“Put that thing away,” Risa orders Beau, “before you accidentally shoot yourself.”

“Best thing that could happen,” says Connor, with a deadpan delivery that could take the bounce out of a basketball. Then he softens. “But I’m glad to hear that Hayden’s okay. That is, if it’s true.”

If Hayden’s really AWOL again, hiding out somewhere and calling for kids to take matters into their own hands, Risa wonders how many will be moved to action. There are stories about the first uprising. “Feral” kids took violently to the streets after the school failures. They wreaked havoc coast to coast, spreading terror and fear enough to make unwinding sound like an answer to all their problems. Anger with no direction.

Once the Heartland War ended, no one really spoke about the days leading up to the Unwind Accord. Risa suspects it’s more than just bad memories. If people don’t think about it, then they can deny their complicity in ongoing institutional murder. Well, thinks Risa, we’ll make people remember . . . and we’ll give them a path to penance.

It’s as they reach the outlying neighborhoods of Columbus that Connor veers out of their lane, nearly slamming into a pickup truck next to them. The guy leans on his horn, gives them the finger, and shouts curses at them that they can’t hear but that are easily read on his lips.

“What was that about?” Risa asks, realizing that Connor was distracted when he veered out of their lane.

“Nothing!” snaps Connor. “Why does it have to be about anything?”

“I told you I should be the one driving,” says Beau.

Risa drops it, sensing something in Connor that’s best left alone—but the moment lingers long after they’re past the road sign above the freeway that Connor was staring at with such intensity it nearly got them killed.

22 • Connor

He steps back and allows Sonia to transfer the biomatter from the stasis container to the printer. He doesn’t want to touch it.

“The stuff of life,” Sonia says as she pours the red, syrupy suspension into the printer reservoir. It’s not exactly the most hygienic of transfers, but then, they’re in the back room of a cluttered antique shop, not a laboratory.

“It looks like the Blob,” Grace comments.
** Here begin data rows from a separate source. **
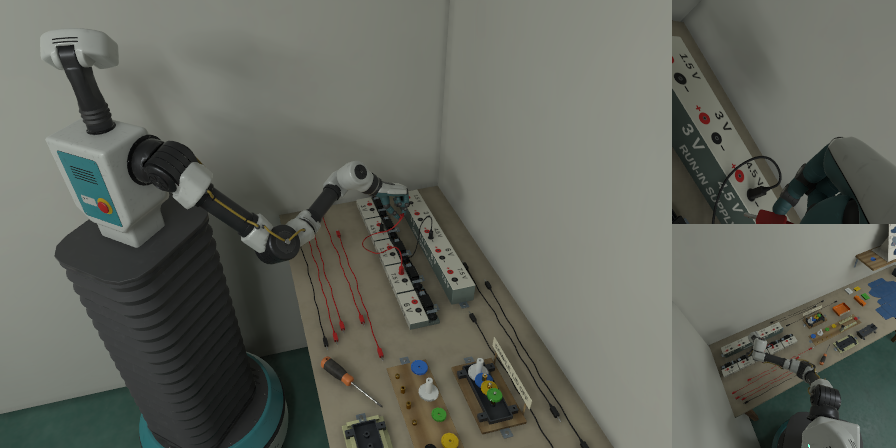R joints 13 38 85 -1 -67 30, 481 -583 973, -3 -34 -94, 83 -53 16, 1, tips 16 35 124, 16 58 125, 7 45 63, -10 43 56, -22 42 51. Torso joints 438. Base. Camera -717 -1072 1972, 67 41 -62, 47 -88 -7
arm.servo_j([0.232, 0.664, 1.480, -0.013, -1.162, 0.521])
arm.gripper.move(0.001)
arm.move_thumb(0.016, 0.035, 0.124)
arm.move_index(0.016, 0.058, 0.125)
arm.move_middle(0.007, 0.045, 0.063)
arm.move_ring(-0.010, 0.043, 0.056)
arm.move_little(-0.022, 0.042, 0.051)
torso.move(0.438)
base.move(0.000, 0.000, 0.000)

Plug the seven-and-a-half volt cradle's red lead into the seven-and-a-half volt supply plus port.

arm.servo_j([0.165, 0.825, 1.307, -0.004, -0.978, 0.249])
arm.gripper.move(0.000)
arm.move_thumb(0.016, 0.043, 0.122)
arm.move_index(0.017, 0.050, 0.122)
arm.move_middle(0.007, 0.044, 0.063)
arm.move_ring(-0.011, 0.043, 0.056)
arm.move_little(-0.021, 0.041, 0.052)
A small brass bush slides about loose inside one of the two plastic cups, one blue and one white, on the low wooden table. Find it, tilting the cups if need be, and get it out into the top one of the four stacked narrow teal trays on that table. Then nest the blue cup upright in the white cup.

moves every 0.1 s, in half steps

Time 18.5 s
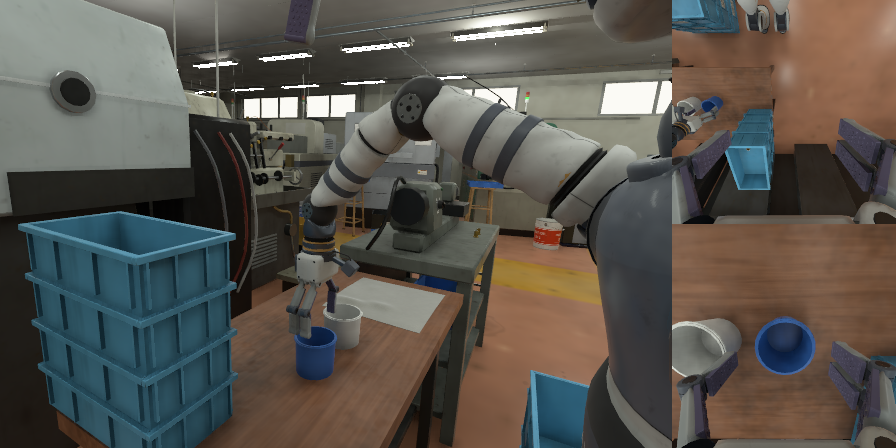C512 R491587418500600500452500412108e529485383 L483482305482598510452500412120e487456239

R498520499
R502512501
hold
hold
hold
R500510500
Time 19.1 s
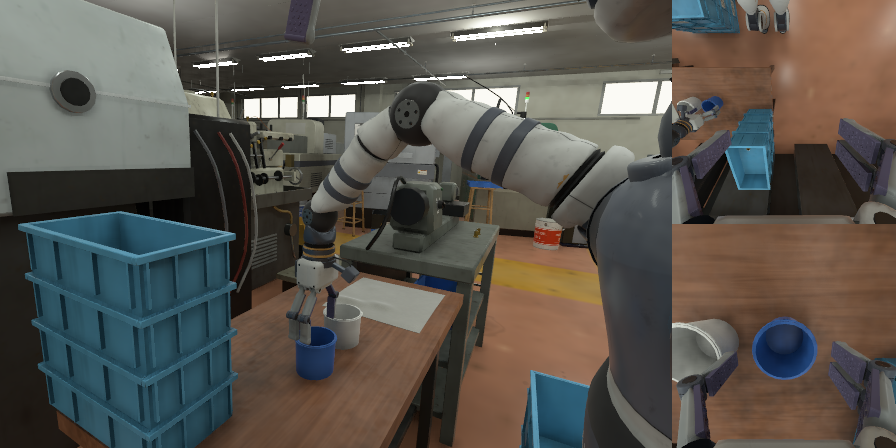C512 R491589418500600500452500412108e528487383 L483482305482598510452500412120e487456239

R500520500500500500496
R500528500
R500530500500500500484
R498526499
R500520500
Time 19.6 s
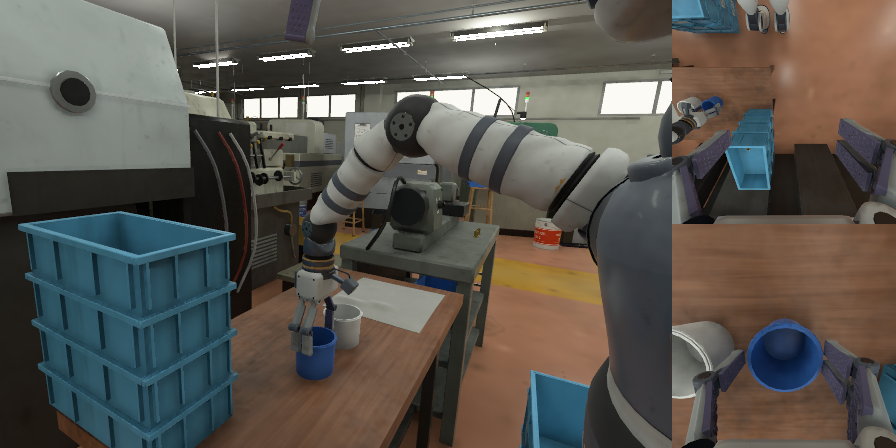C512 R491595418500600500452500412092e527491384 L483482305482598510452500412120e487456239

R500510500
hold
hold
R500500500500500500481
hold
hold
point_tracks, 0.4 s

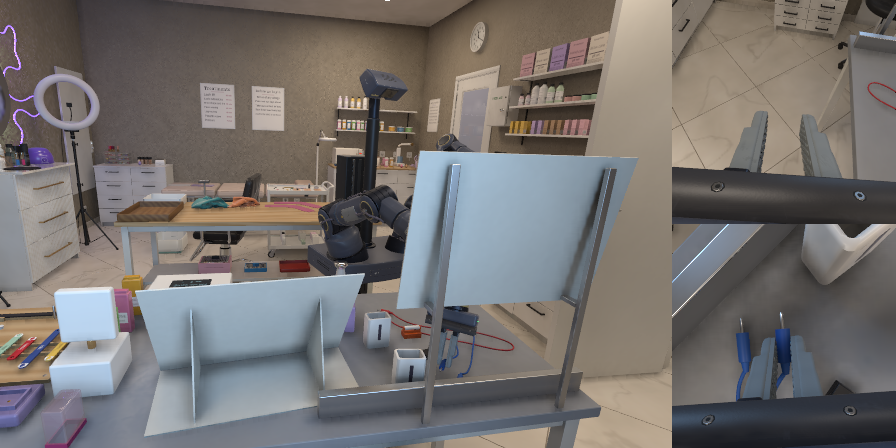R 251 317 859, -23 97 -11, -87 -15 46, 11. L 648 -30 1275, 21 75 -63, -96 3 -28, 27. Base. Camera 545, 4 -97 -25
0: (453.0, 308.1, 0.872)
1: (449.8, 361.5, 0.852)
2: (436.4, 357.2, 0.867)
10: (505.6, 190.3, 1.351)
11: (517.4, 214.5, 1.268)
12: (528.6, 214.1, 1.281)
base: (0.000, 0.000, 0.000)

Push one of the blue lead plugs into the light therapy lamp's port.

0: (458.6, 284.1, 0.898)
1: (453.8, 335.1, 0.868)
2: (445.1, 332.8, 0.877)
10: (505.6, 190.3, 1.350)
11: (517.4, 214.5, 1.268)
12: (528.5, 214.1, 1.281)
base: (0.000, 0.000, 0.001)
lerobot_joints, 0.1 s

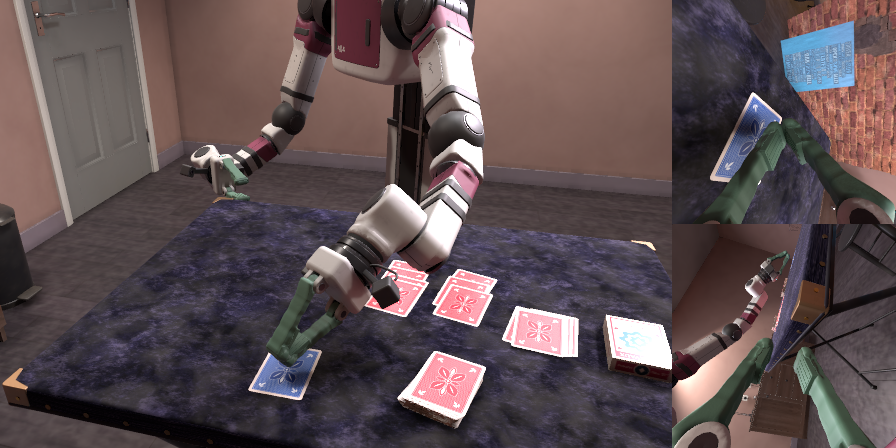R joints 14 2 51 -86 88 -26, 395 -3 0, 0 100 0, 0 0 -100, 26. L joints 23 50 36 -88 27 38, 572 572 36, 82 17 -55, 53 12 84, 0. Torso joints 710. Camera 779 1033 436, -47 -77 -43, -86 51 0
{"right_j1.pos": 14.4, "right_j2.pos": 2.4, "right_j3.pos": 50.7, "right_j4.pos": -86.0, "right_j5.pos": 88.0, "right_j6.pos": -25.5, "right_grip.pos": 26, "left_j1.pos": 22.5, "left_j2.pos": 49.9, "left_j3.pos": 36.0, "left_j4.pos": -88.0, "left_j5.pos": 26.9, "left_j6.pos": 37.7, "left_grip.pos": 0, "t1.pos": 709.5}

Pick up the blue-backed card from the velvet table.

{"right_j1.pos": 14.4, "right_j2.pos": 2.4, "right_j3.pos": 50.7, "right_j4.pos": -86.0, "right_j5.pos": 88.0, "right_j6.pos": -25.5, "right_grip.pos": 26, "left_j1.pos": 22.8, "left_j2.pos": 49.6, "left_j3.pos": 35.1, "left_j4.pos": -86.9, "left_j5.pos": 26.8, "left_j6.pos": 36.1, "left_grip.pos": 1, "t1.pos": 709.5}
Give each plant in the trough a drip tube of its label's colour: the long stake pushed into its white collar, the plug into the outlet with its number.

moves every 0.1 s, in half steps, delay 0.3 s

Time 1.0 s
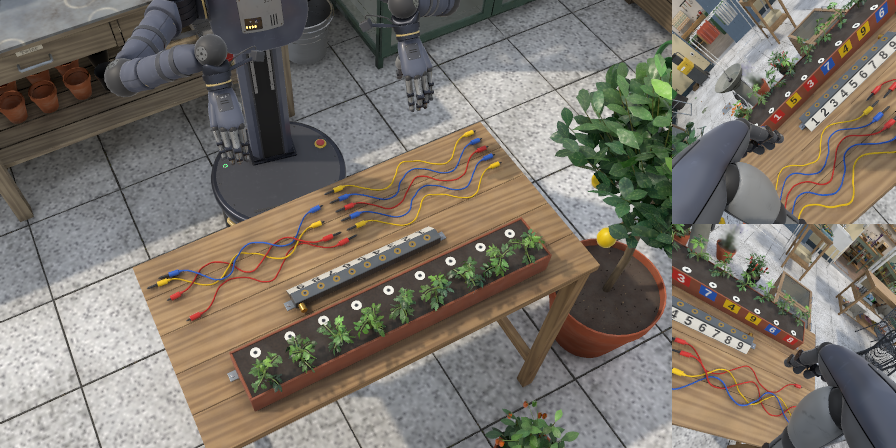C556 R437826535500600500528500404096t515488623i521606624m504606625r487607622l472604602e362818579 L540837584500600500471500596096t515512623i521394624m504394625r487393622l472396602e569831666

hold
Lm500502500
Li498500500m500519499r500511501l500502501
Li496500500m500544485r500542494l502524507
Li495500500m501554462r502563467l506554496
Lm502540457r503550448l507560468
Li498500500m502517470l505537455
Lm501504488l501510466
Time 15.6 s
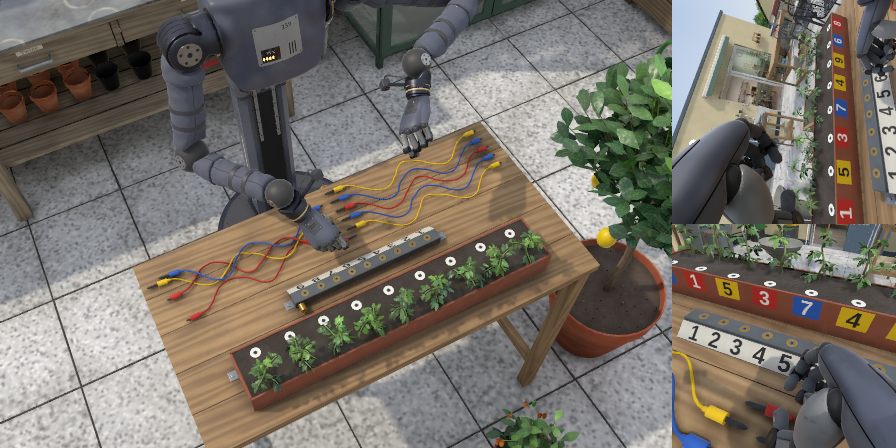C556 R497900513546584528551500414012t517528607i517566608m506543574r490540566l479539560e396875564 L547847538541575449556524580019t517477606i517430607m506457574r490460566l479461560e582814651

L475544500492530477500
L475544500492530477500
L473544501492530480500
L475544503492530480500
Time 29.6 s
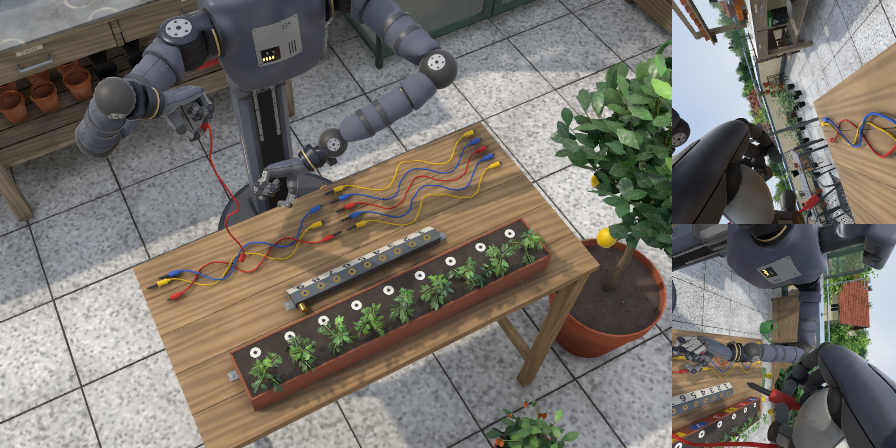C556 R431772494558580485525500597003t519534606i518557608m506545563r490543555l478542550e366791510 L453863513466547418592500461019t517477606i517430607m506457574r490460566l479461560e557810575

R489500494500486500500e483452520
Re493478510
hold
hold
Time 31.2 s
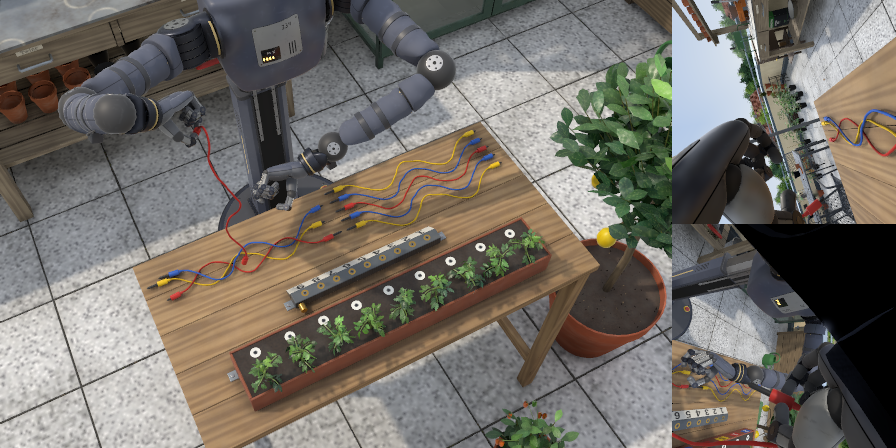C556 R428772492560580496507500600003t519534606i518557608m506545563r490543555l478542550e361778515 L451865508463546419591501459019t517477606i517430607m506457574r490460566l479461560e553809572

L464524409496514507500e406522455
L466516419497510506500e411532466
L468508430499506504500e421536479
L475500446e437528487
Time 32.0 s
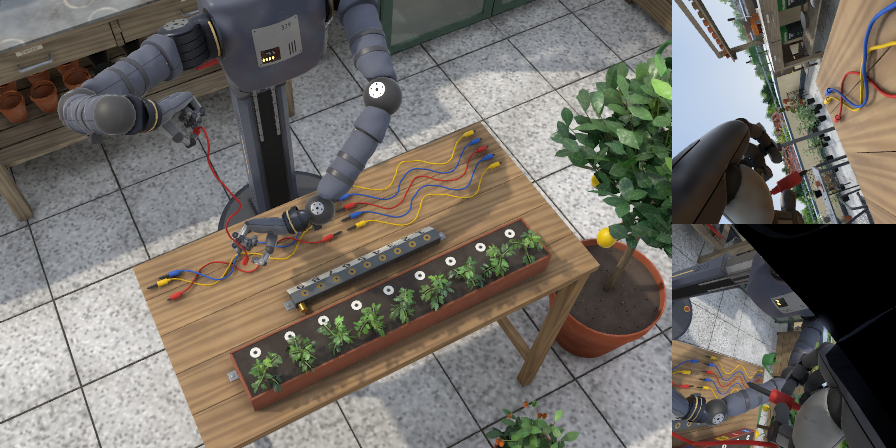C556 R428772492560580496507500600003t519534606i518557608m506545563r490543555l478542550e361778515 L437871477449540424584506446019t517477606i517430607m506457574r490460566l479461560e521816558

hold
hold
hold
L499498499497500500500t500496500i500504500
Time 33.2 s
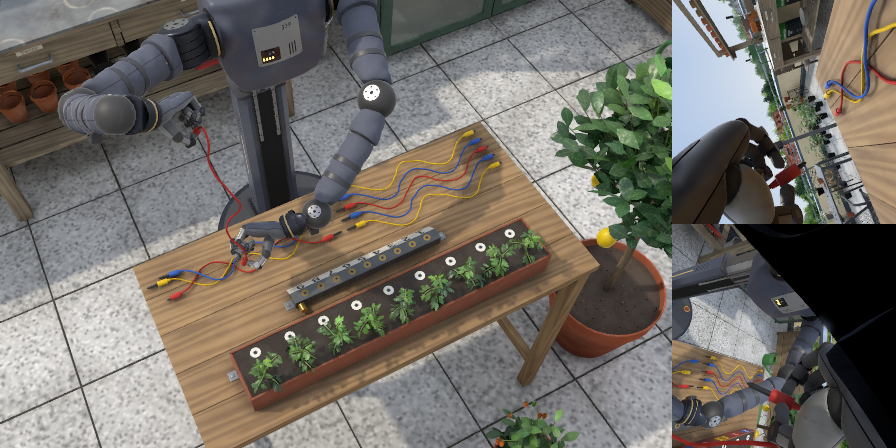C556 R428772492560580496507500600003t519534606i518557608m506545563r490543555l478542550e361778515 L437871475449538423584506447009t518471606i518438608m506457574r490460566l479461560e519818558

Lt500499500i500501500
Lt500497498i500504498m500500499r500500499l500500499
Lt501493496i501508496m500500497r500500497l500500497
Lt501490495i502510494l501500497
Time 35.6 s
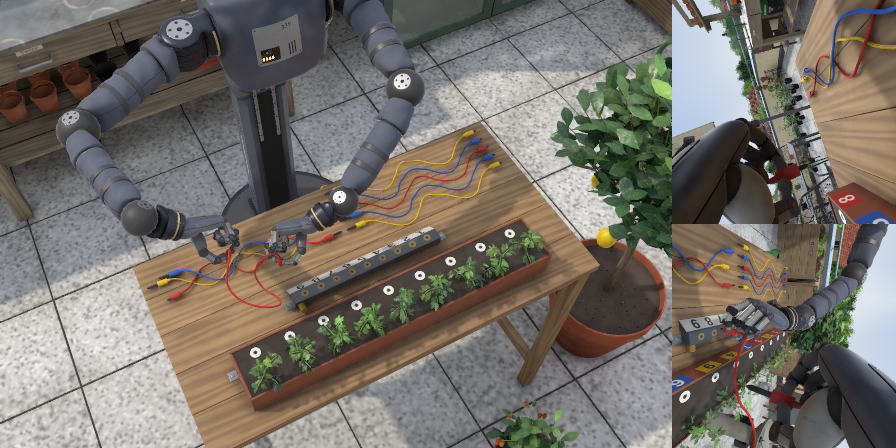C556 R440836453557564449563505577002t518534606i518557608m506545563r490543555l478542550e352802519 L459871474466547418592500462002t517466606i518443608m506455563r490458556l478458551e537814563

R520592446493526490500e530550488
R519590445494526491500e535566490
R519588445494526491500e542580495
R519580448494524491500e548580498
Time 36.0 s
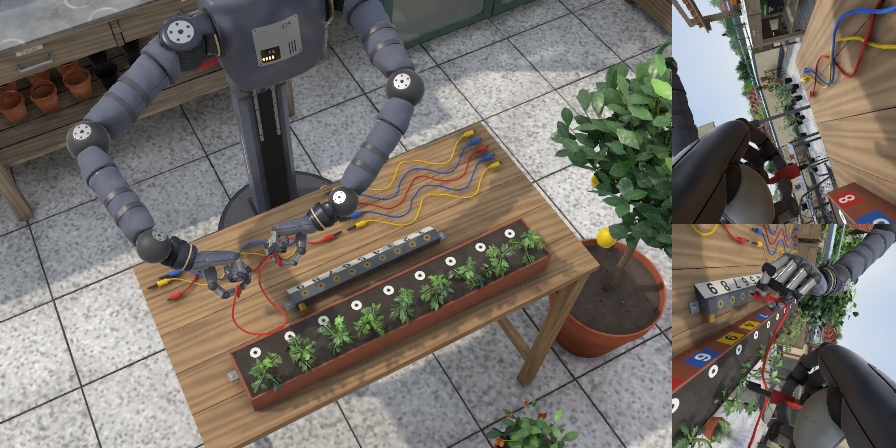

Connor recalls the old movie about a flesh-eating mass of gelatinous space-goo that devours the hapless residents of a town that very well could have been Akron. He watched it with his brother when they were little. Lucas kept hiding his face in Connor’s shoulder so he didn’t have to look. Like all his memories before the unwind order, it comes with a mix of feelings as amorphous as the Blob.

Risa takes Connor’s hand. “I hope it’s worth what we went through to get it.”

It’s just after dark, and it’s the four of them: Connor, Risa, Sonia, and Grace. Beau was quickly dispatched by Sonia to resolve some sort of petty territorial dispute in the basement that arose in his absence. “It all goes to hell without you down there, Beau,” Sonia told him. “I need you to take charge and bring things back to order.” Connor turned away when she said it, because his grin might have given Beau a clue as to how easily he was being manipulated. Beau knew the goal of their mission, but not the purpose of the cells they retrieved.

“Injection for my hip,” Sonia had told him, “so I don’t need a hip replacement from some poor unlucky unwind.”

He had accepted the explanation at face value, partly because it sounded plausible under the circumstances, but mostly because Sonia is an accomplished liar. Probably half of her success as an antiques dealer comes from the lies she tells about her merchandise. Not to mention her success in harboring fugitive kids.

With the magic blob safely in the printer, Sonia turns to them. “So who would like to do the honors?”

Connor, who is closest to the controls, hits the “on” button, hesitates for a breath, then hits the little green button labeled “print.” The device clicks and whirrs to life, making them all jump just the tiniest bit. Could it be as simple as hitting the “print” button? He supposes the most advanced of technology all comes down to a human being hitting a button or throwing a switch.

“What’s it gonna make?” Grace asks—a question that’s on all of their minds.

Sonia shrugs. “Whatever Janson last programmed it to make.”

Her eyes seem to lose some of their light for a moment as she struggles with the memory of her husband. He’s been dead for maybe thirty years, but clearly their devotion ran deeper than time.

They watch as the printer head flies back and forth over a petri dish, laying down microscopic layers of cells. In a few minutes the pale ghost of a shape appears. Oblong, about three inches across.

Risa gets it first. “Is that . . . an ear?”

“I do believe it is,” Sonia says.

There’s something wonderful and terrifying about this. Like watching life emerging from the first primordial pool.

“So it works,” Connor says, finding he doesn’t have patience for the printing process. Sonia says nothing, holding judgment for the fifteen minutes it takes for the printer to complete its cycle. The sudden silence when it’s done is just as jarring as when it first grinded to life.

Before them in the dish is, as Risa predicted, an ear.

“Can it hear us?” Grace asks, leaning forward. “Hello?” she says into it.

Connor gently grabs her shoulder and pulls her back.